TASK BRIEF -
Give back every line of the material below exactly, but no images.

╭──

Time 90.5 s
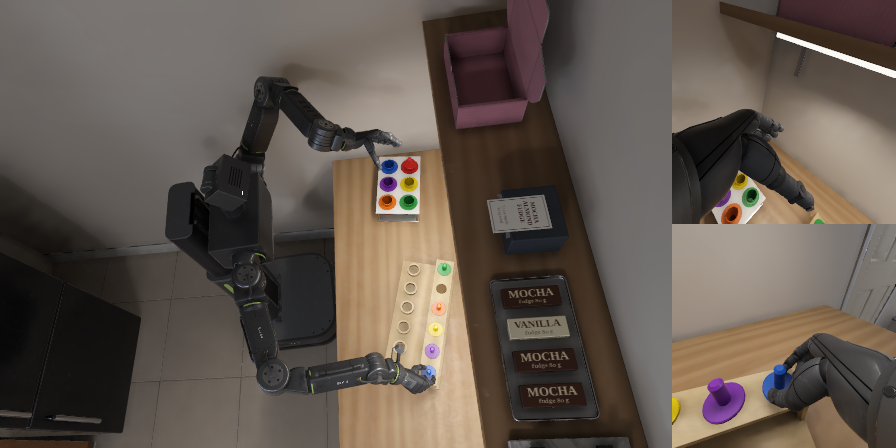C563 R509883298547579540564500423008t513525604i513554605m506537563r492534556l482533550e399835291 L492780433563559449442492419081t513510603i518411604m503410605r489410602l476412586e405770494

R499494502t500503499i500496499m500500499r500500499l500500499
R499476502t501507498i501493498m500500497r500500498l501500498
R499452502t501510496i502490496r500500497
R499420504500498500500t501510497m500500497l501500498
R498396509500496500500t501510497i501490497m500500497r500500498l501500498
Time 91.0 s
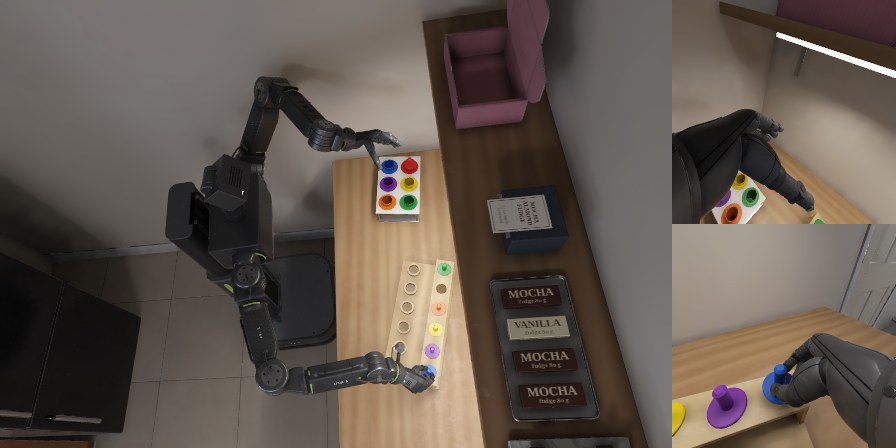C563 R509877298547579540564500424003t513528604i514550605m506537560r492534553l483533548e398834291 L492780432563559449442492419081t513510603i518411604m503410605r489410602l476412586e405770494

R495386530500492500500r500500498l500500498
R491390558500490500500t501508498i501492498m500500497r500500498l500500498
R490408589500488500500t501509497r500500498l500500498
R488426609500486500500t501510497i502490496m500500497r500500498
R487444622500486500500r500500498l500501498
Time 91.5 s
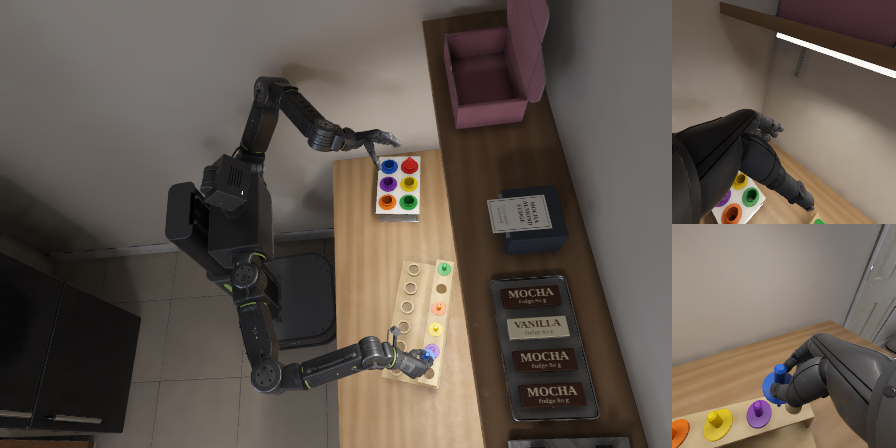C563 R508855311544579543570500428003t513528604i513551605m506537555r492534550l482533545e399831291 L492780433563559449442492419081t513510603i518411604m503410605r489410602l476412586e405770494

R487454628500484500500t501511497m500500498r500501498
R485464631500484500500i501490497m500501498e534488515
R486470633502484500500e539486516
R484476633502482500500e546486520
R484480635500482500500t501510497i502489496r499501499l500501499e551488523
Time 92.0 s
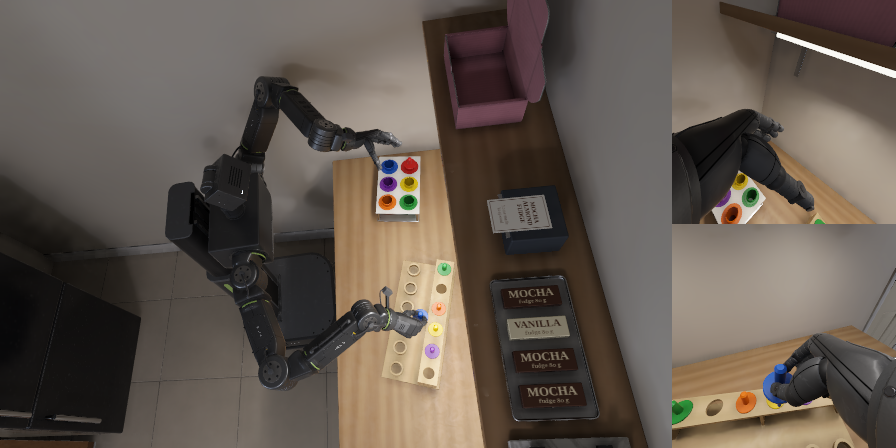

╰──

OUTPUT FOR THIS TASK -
Time 90.5 s
C563 R509883298547579540564500423008t513525604i513554605m506537563r492534556l482533550e399835291 L492780433563559449442492419081t513510603i518411604m503410605r489410602l476412586e405770494

R499494502t500503499i500496499m500500499r500500499l500500499
R499476502t501507498i501493498m500500497r500500498l501500498
R499452502t501510496i502490496r500500497
R499420504500498500500t501510497m500500497l501500498
R498396509500496500500t501510497i501490497m500500497r500500498l501500498
Time 91.0 s
C563 R509877298547579540564500424003t513528604i514550605m506537560r492534553l483533548e398834291 L492780432563559449442492419081t513510603i518411604m503410605r489410602l476412586e405770494

R495386530500492500500r500500498l500500498
R491390558500490500500t501508498i501492498m500500497r500500498l500500498
R490408589500488500500t501509497r500500498l500500498
R488426609500486500500t501510497i502490496m500500497r500500498
R487444622500486500500r500500498l500501498
Time 91.5 s
C563 R508855311544579543570500428003t513528604i513551605m506537555r492534550l482533545e399831291 L492780433563559449442492419081t513510603i518411604m503410605r489410602l476412586e405770494

R487454628500484500500t501511497m500500498r500501498
R485464631500484500500i501490497m500501498e534488515
R486470633502484500500e539486516
R484476633502482500500e546486520
R484480635500482500500t501510497i502489496r499501499l500501499e551488523
Time 92.0 s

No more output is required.